Brad stopped by and suggested looking at the noop slide, and see what calculations and magic numbers are used for that along with other variables in the area. Granted I had tried that but quite sure I was just using the wrong combination and using them incorrectly. His main point was to try to get the overall look at the big pciture, and not just a small little block. Which is what I am heading towards, once i can print LLVM vs. TCG blocks, with the size can produce stats such as out of all the replacements how many are better, worst and about even.


End of week 2.

Summer Project – Day 9

Leave a comment

14th of January

Discovered the download for the benchmarks had lost the connection, at 1 am, so won’t be completed until tomorrow. Stared by recovering it and making a start of tackling how all this llvm ties in with qemu.

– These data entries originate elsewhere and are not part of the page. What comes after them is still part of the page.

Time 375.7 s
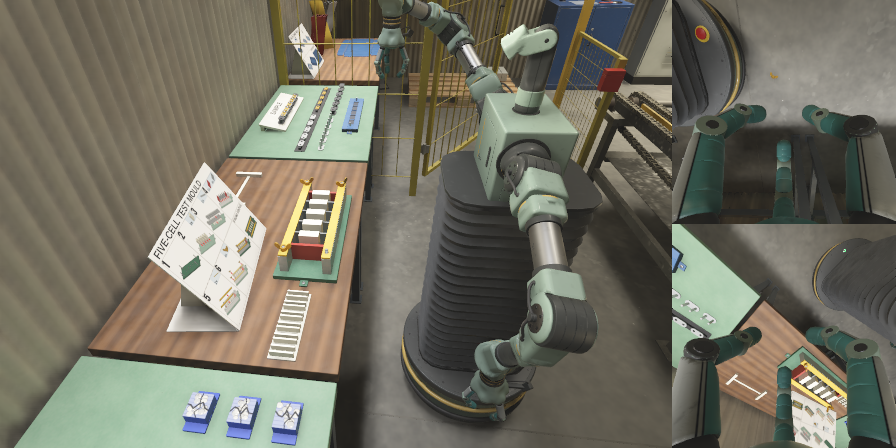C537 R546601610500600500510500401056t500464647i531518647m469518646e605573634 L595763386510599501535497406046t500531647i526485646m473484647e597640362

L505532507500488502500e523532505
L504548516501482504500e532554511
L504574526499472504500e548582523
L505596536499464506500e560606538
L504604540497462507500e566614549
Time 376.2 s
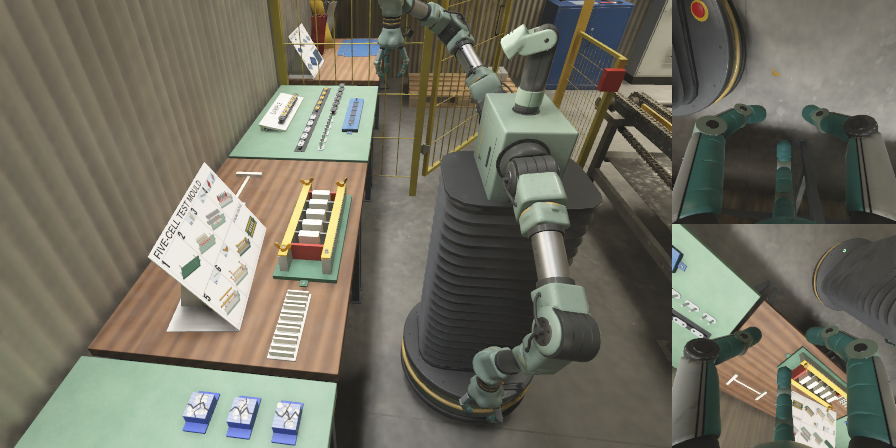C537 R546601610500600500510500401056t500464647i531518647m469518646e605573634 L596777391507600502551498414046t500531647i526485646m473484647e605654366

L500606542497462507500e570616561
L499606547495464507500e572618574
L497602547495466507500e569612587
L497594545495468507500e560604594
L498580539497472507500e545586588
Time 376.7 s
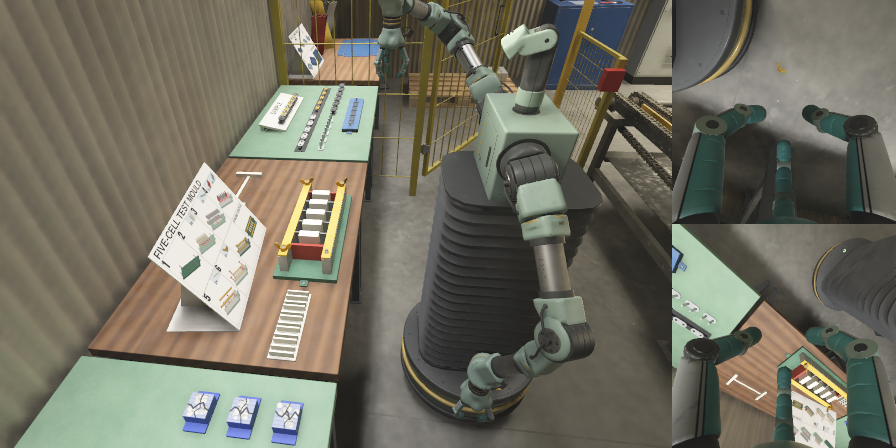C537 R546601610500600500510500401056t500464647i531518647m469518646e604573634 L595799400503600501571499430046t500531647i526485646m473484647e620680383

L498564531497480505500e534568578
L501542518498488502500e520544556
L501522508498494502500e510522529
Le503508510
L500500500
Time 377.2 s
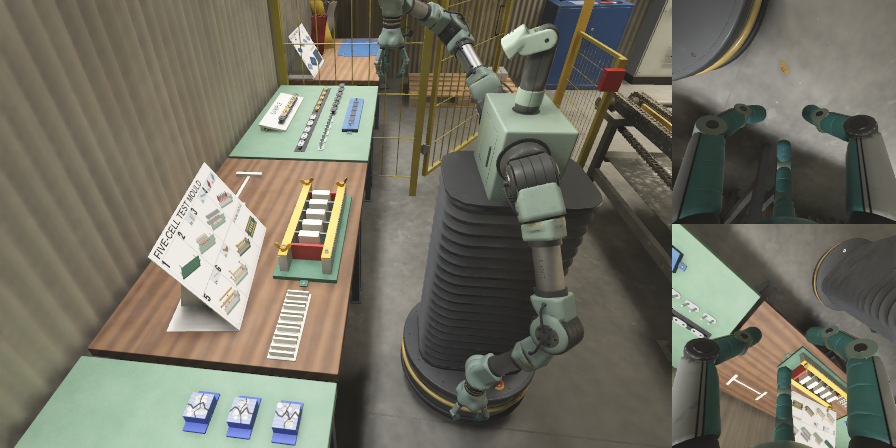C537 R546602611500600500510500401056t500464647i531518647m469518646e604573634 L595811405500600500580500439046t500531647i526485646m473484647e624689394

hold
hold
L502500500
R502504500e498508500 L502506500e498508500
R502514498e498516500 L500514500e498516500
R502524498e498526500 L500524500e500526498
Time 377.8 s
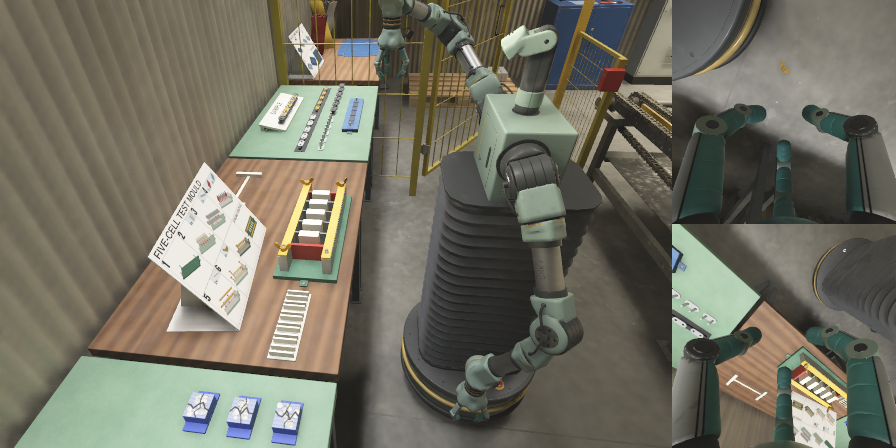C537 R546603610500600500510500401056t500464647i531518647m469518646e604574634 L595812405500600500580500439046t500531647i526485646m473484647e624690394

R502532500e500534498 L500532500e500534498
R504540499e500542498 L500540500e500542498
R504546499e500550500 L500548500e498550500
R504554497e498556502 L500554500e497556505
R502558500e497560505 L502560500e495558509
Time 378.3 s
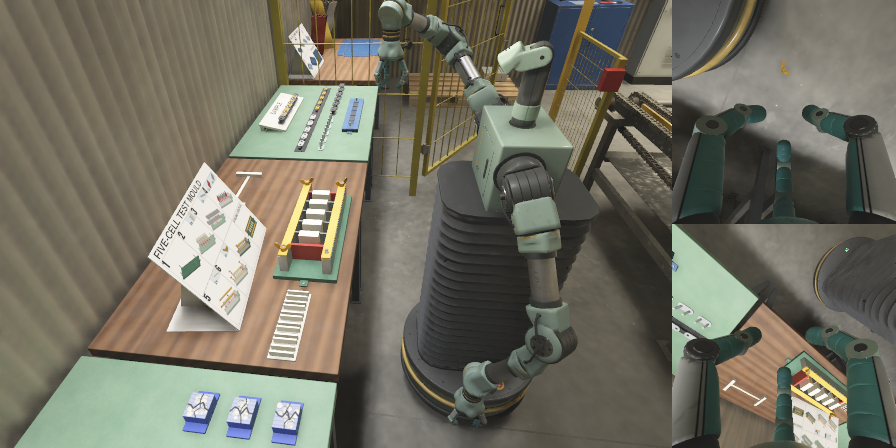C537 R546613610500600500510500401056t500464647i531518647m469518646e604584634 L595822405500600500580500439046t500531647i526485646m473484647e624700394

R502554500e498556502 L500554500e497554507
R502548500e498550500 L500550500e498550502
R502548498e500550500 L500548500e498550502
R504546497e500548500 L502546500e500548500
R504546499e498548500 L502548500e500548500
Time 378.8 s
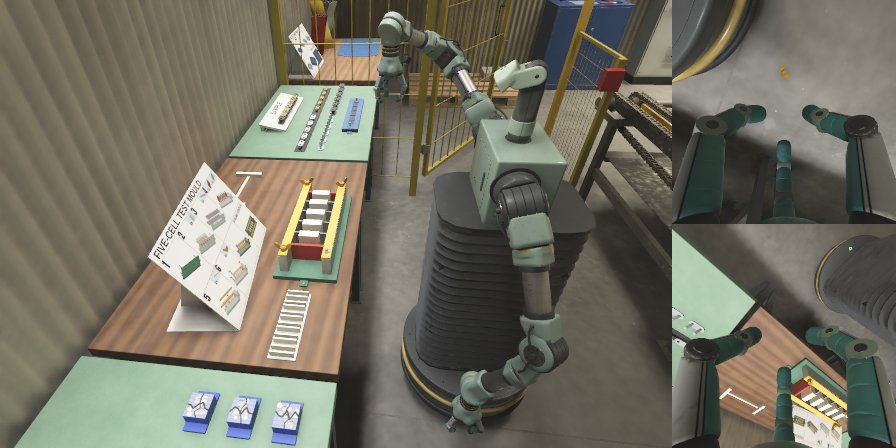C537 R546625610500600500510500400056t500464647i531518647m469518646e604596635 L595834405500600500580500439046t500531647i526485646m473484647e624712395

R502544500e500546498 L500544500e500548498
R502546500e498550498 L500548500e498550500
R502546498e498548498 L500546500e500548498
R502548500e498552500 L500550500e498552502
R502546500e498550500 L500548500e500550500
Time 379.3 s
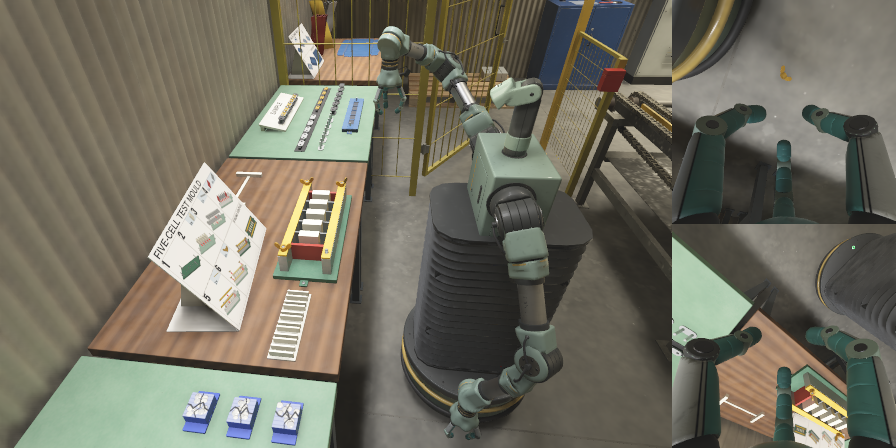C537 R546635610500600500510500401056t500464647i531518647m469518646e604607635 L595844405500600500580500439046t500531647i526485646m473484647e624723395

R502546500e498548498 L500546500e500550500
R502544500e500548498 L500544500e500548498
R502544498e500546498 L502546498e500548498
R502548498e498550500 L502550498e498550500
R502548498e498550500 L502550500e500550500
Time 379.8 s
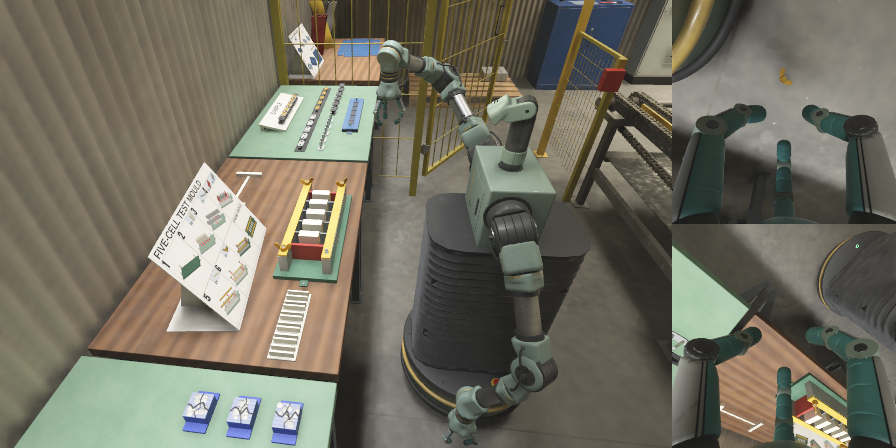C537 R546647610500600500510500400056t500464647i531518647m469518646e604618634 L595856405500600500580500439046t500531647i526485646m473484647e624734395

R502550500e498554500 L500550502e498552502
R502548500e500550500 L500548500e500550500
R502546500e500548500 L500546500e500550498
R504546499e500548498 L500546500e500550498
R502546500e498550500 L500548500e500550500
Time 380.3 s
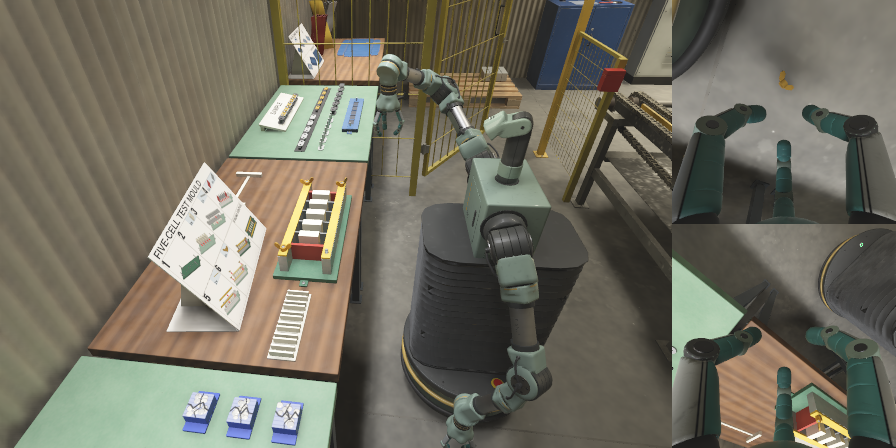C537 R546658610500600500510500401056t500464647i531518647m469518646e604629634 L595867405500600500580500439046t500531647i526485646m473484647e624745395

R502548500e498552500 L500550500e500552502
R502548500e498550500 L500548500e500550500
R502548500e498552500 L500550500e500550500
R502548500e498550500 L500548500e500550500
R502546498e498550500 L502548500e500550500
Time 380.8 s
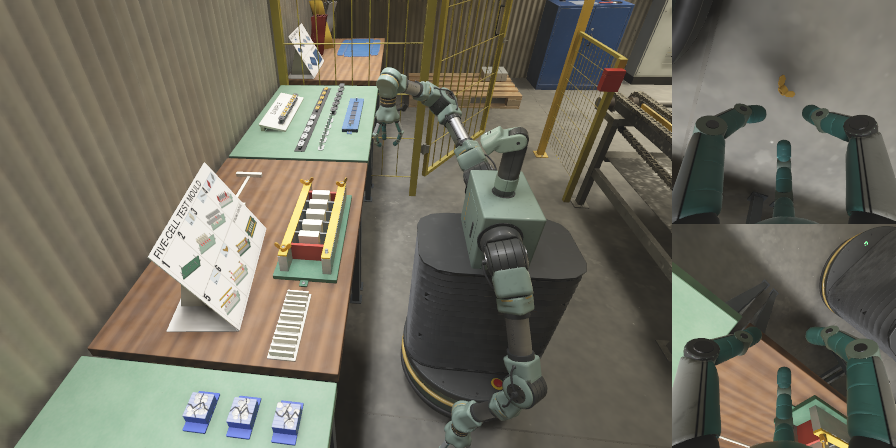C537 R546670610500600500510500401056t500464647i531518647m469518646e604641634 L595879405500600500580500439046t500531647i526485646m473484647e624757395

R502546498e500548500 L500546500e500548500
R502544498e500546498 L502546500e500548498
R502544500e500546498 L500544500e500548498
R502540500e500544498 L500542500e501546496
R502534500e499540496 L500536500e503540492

To aid with this I decided to write down the questions i had (typed out) in my case, and proceed to answer them myself by looking through the code, as well as looking at Andrew’s diary, then if I couldn’t really look at the code or if it was too obscure like something that Andrew did a different way, ask him why.

saw Brad who also liked this idea and really wanted to push that I get my head around how the low level machine stuff works as well as qemu, so for the upcoming meeting we really have something to push for.


The following contains questions that I asked myself mainly today, and then filled in the answer if I already had looked at it, followed by extra research to ensure it was correct.

Q: Where does the transformation to LLVM take place?

A: The approximately named llm_translate, inside llvm_disas_arm_ans. The instruction is decoded, then the LLVM Instructions are Built, using LLVMBuild(Add|Sub), LLVMBuildStore, Additional: As ARM instructions are 32-bit the instruction are passed as an argument to the function.

Q: Where does the external compiler jobs get queued?

A: Well the actual queuing takes place in ext_blk_cmpl_new_jobs, which has the appropriate mutex/concurrency locks in place, and deals with the queue. This is not however where the determination of if we will use llvm takes place. That will be answered in the next question instead.

Q: Where does the determination for are we going to use LLVM take place?

A: Tracing where ext_blk_cmpl_new_jobs is called from shows its used in exec.c in tb_gen_code. The call of this function is determined if the translation block has the llvmable field true, which is set in target-arm/translate.c. llvm_qemu_insn_test – This takes a instruction (32-bit) and decodes the condition, category, flags, opcodes, similar to how the actual translate stuff then shifts it and sets a bit.

Q: What is the disassembler (udis86) used for?

A: It is used to calcuate the size of a function by being pointed to the start of a block, and counting until, it gets to the return instruction. llvm_translate@x86_64_function_size, as well as a helper function, unused at the moment designed for printing out the LLVM version of the block

Q: Where does the replacement of LLVM with TCG generated code take place?

A: This is found in ext-blk-cmpl,c in ext_blk_cmpl function right at the bottom. It does this by putting a mov %14, %rdi in the start of the function. This function is called by external block complier process job, function in the same file, which is what setups the LLVM Moudle. Passes and JIT Compiler and performs, the optimizations, it is also where the mutex clocks are. To sum up this this function is created as a thread in the linux-user/main.c Notes: Instruction buffer size is 512 bytes.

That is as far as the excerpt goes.